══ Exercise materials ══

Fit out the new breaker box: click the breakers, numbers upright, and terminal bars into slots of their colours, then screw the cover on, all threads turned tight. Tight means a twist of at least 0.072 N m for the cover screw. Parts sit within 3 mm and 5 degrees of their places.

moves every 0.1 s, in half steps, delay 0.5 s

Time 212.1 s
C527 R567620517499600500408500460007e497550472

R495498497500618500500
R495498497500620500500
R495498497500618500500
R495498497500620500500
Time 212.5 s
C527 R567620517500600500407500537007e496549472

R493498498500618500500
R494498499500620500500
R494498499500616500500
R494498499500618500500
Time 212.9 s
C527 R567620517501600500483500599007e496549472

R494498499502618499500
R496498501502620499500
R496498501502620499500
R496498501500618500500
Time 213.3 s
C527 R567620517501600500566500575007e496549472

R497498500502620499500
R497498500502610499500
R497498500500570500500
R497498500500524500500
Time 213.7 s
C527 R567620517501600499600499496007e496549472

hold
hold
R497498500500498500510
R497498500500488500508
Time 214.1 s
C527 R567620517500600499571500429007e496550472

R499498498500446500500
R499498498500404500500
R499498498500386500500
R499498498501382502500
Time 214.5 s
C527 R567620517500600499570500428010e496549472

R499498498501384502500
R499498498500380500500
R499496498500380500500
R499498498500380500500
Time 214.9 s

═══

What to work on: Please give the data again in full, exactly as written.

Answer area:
Fit out the new breaker box: click the breakers, numbers upright, and terminal bars into slots of their colours, then screw the cover on, all threads turned tight. Tight means a twist of at least 0.072 N m for the cover screw. Parts sit within 3 mm and 5 degrees of their places.

moves every 0.1 s, in half steps, delay 0.5 s

Time 212.1 s
C527 R567620517499600500408500460007e497550472

R495498497500618500500
R495498497500620500500
R495498497500618500500
R495498497500620500500
Time 212.5 s
C527 R567620517500600500407500537007e496549472

R493498498500618500500
R494498499500620500500
R494498499500616500500
R494498499500618500500
Time 212.9 s
C527 R567620517501600500483500599007e496549472

R494498499502618499500
R496498501502620499500
R496498501502620499500
R496498501500618500500
Time 213.3 s
C527 R567620517501600500566500575007e496549472

R497498500502620499500
R497498500502610499500
R497498500500570500500
R497498500500524500500
Time 213.7 s
C527 R567620517501600499600499496007e496549472

hold
hold
R497498500500498500510
R497498500500488500508
Time 214.1 s
C527 R567620517500600499571500429007e496550472

R499498498500446500500
R499498498500404500500
R499498498500386500500
R499498498501382502500
Time 214.5 s
C527 R567620517500600499570500428010e496549472

R499498498501384502500
R499498498500380500500
R499496498500380500500
R499498498500380500500
Time 214.9 s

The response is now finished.